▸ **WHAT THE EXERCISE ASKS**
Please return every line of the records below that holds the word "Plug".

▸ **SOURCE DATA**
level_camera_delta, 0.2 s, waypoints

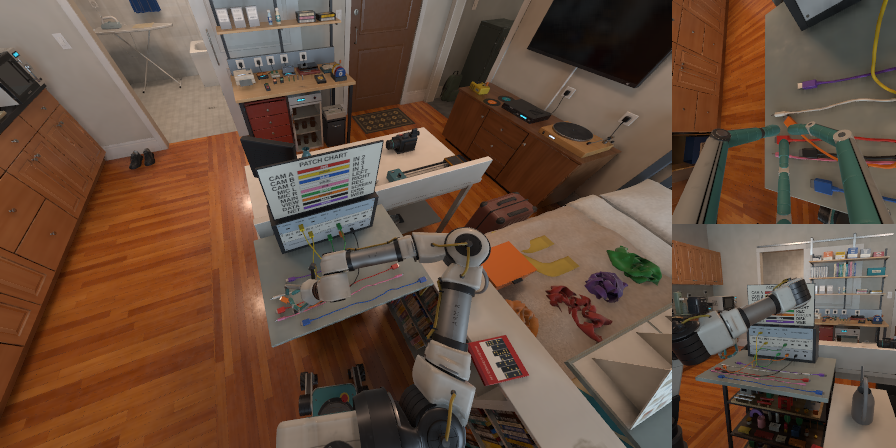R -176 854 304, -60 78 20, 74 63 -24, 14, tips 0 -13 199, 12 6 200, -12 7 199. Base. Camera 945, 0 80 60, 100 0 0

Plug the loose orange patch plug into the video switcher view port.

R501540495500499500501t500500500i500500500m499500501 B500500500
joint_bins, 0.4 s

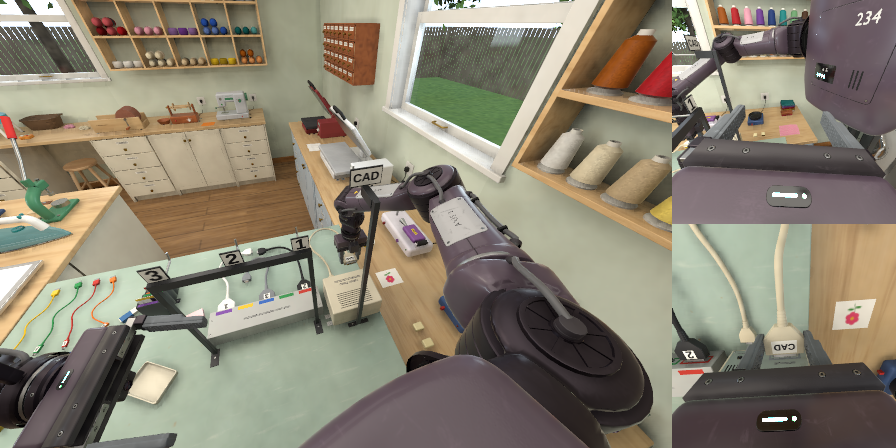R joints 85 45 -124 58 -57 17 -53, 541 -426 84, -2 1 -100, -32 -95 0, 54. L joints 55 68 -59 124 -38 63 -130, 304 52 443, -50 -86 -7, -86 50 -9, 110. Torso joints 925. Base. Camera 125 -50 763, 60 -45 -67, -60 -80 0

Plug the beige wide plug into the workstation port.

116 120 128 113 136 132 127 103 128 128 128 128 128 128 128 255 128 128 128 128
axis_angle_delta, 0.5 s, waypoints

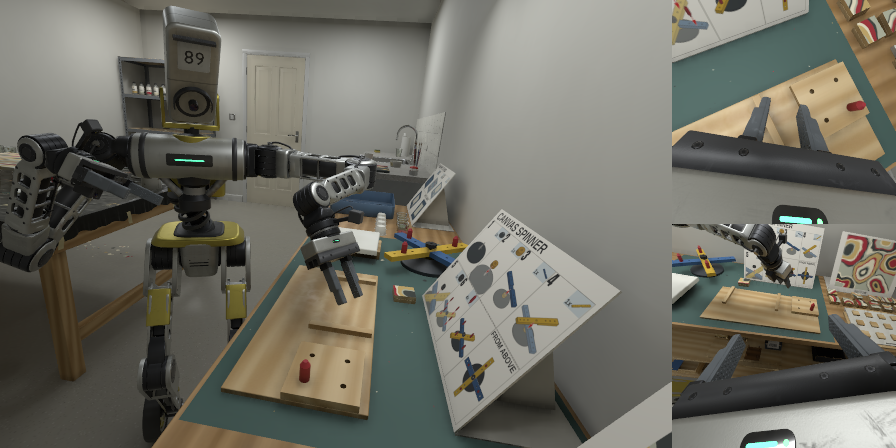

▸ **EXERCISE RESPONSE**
Plug the loose orange patch plug into the video switcher view port.
Plug the beige wide plug into the workstation port.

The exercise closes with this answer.